Contexte de la vulnérabilité
Le 16 septembre 2026, Google a annoncé la découverte d’une faille identifiée sous le numéro CVE‑2026‑58704. Cette vulnérabilité affecte le logiciel du modem des smartphones Pixel, composant responsable de la connexion radio et de la communication avec les réseaux cellulaires. Google précise que l’exploitation était limitée à des attaques ciblées, mais que le vecteur d’infection ne nécessitait aucune interaction de l’utilisateur, ce qui correspond à la définition d’une attaque « zero‑click ». La société a publié un correctif via son processus habituel de mise à jour OTA.
Le rapport indique que l’attaque permettait une élévation de privilèges depuis le sandbox du modem vers le système d’exploitation principal du téléphone. Aucun acteur identifié n’a été nommé, bien que les experts évoquent fréquemment des fournisseurs de logiciels espions capables de monétiser ce type de vecteur auprès d’États ou d’organisations de renseignement.
Mécanisme d’exploitation du modem
Le modem fonctionne sur un processeur dédié, souvent appelé baseband, qui exécute un firmware séparé du système Android. Ce firmware est isolé par un sandbox afin de limiter les accès aux ressources critiques du téléphone. La faille CVE‑2026‑58704 réside dans le code qui gère les paquets radio entrants ; une manipulation malveillante de ces paquets peut déclencher une corruption de mémoire qui contourne les contrôles d’accès du sandbox.
Une fois le sandbox contourné, l’attaquant obtient un accès direct aux interfaces du système d’exploitation, notamment le stockage de données utilisateur et les services de localisation. Le caractère « zero‑click » provient du fait que le paquet malveillant peut être injecté par le réseau mobile sans que le propriétaire du téléphone ouvre un lien, télécharge un fichier ou active une fonction particulière.
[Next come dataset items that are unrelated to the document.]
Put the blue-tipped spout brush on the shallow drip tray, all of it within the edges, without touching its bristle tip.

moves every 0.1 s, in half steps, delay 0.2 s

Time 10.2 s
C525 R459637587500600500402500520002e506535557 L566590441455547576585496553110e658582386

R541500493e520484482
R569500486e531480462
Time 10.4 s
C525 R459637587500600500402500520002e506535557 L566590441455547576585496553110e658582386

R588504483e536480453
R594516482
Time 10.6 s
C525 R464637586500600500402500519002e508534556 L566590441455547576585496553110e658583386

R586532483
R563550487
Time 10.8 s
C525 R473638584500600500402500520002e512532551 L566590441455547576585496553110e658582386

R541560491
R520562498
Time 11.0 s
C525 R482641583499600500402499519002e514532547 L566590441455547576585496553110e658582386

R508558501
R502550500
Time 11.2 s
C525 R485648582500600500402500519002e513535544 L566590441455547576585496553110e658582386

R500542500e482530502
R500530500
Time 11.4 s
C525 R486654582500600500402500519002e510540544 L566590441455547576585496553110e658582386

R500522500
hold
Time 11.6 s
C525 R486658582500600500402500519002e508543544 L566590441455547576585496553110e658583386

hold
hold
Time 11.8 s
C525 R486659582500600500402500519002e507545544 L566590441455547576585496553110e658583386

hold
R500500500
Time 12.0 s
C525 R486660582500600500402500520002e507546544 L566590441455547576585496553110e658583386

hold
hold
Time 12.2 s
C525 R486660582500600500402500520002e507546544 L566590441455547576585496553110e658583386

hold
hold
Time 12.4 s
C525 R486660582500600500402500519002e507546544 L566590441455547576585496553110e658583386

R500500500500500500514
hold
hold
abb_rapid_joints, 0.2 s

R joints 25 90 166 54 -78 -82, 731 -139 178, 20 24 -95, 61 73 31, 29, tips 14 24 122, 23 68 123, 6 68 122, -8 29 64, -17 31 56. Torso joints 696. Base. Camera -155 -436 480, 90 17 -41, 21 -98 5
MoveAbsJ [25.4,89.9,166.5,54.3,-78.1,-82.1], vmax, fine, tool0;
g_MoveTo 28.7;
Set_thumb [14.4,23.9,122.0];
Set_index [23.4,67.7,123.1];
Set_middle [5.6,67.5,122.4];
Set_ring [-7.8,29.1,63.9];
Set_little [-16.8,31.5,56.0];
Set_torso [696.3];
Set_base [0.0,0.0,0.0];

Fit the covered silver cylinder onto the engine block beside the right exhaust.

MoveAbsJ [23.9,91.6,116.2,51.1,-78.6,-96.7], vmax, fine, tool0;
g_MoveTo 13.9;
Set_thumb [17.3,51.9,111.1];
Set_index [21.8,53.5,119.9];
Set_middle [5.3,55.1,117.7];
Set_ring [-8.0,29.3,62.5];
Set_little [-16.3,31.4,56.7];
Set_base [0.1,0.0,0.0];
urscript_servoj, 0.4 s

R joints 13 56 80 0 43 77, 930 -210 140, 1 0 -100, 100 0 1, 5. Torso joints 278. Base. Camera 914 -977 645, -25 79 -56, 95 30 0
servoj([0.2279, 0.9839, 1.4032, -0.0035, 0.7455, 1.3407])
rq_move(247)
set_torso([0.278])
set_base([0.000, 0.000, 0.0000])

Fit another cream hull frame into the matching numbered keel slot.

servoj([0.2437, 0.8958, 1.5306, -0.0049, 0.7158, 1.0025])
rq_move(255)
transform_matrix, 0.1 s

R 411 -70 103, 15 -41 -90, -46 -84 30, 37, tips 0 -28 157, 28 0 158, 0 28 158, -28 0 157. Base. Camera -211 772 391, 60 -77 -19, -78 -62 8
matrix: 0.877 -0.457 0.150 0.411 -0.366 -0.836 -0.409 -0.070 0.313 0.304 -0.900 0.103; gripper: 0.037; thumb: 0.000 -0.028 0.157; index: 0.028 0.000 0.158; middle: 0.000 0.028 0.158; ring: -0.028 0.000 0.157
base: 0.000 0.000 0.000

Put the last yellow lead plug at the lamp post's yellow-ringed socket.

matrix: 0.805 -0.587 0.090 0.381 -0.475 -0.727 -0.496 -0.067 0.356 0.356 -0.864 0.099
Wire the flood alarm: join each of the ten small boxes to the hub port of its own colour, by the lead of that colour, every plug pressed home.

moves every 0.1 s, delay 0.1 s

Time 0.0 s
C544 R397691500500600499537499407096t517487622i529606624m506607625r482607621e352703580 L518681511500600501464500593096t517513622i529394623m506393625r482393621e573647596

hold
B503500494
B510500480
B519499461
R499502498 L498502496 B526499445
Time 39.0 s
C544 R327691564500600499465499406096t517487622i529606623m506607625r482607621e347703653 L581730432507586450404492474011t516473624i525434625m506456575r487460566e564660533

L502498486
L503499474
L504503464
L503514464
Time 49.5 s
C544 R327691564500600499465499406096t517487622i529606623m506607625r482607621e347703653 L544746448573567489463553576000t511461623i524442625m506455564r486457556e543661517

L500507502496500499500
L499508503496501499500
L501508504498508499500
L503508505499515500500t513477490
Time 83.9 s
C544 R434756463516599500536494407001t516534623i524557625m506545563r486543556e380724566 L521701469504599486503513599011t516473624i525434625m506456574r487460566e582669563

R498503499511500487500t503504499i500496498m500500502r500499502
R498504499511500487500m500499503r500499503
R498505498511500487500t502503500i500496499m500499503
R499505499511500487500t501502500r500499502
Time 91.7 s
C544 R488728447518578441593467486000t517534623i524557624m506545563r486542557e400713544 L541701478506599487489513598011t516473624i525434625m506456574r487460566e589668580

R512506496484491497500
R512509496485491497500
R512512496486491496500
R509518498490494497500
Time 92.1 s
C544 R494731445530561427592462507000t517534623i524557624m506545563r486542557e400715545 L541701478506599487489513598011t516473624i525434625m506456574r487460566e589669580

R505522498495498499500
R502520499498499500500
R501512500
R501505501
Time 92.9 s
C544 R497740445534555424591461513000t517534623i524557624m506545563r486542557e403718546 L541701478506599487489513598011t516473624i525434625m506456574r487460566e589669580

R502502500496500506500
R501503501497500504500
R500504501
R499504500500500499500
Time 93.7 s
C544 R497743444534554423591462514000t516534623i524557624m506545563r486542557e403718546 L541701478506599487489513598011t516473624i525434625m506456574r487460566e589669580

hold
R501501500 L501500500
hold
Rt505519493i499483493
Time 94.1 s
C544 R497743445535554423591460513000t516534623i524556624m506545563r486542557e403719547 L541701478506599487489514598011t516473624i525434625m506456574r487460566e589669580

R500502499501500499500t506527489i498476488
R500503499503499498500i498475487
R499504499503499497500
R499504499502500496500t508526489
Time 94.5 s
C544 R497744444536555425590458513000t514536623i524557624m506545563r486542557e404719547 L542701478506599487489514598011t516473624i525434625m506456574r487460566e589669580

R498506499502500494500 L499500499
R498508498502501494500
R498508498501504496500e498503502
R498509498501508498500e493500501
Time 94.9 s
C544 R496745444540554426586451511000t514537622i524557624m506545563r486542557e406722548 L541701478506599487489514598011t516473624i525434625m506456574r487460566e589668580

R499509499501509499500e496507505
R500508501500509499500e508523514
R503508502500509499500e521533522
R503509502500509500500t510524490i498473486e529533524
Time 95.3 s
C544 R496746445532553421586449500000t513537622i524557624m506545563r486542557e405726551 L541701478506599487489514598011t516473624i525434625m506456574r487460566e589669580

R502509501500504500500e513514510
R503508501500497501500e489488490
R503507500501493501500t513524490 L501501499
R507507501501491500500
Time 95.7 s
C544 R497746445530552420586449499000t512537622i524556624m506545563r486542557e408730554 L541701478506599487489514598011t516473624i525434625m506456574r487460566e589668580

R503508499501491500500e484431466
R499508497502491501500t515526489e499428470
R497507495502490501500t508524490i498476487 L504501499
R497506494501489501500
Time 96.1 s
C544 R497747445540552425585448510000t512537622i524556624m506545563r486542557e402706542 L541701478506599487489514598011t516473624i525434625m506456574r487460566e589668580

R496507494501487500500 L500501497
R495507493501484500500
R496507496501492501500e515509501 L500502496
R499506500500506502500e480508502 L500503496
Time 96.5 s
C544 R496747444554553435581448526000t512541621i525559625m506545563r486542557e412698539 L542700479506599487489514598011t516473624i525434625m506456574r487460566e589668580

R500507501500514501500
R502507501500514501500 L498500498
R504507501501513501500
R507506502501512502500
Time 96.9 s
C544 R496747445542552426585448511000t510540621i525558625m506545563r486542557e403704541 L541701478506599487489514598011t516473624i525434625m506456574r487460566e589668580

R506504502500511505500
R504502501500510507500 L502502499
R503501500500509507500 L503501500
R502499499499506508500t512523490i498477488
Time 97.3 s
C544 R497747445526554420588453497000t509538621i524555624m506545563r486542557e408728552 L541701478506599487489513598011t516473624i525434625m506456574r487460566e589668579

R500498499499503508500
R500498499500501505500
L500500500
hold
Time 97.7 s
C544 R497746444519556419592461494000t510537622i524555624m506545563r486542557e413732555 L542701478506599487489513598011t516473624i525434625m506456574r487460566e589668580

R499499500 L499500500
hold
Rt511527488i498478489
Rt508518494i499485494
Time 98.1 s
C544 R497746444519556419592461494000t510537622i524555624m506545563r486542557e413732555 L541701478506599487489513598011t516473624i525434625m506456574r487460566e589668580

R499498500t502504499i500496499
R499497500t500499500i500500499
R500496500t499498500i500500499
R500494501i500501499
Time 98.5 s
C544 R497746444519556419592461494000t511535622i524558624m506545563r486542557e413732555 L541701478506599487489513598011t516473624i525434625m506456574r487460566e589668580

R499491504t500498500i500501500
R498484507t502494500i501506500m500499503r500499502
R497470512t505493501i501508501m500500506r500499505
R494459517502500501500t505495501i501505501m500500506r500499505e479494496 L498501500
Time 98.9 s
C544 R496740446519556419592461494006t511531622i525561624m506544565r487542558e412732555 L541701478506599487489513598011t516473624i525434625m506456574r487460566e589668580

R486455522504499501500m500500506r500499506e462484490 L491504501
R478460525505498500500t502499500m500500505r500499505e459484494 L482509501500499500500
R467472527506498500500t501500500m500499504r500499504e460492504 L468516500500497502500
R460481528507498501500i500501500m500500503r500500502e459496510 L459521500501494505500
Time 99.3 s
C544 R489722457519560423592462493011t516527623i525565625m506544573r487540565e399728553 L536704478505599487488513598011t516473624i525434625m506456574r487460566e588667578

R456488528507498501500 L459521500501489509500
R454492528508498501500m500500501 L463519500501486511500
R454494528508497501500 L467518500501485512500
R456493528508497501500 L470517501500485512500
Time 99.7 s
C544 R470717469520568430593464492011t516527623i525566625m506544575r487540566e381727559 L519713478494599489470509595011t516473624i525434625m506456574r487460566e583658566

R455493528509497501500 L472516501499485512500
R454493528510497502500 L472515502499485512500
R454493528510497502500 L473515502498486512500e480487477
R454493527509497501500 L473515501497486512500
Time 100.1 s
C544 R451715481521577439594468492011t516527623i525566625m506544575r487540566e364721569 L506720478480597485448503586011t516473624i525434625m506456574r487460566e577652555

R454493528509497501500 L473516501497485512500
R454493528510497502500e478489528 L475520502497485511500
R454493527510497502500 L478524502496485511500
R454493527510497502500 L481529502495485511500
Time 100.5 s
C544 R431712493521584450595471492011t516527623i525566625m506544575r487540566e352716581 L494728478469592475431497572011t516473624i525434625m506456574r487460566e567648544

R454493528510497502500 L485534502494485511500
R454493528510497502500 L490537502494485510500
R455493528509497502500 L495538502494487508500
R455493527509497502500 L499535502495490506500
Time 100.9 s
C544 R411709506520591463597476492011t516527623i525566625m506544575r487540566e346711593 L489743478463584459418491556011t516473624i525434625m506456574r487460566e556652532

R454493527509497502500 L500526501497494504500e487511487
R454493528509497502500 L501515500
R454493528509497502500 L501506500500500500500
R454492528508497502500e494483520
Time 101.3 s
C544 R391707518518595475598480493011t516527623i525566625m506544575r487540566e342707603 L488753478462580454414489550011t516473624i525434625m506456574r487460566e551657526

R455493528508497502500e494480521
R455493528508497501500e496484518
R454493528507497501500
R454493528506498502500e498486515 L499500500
Analyse de l’impact et des limites de la correction
Du point de vue de la surface d’attaque, le modem représente l’un des points d’entrée les plus exposés, car il traite en permanence des données provenant de réseaux non fiables. La capacité à franchir la barrière du sandbox multiplie les risques : vol de données, suivi en temps réel, voire prise de contrôle complète du dispositif. La mise à jour publiée par Google corrige le code de gestion des paquets, rétablit les vérifications de limites et renforce la séparation entre le firmware du modem et le système Android.
Google ne fournit pas de détails sur la chaîne d’exploitation exacte, ce qui limite l’évaluation précise du danger résiduel. De plus, la correction dépend d’une mise à jour OTA ; les appareils qui n’ont pas appliqué le patch restent exposés. Enfin, l’absence d’attribution officielle empêche de mesurer l’ampleur réelle du groupe responsable, ce qui complique les stratégies de défense au niveau des opérateurs télécoms.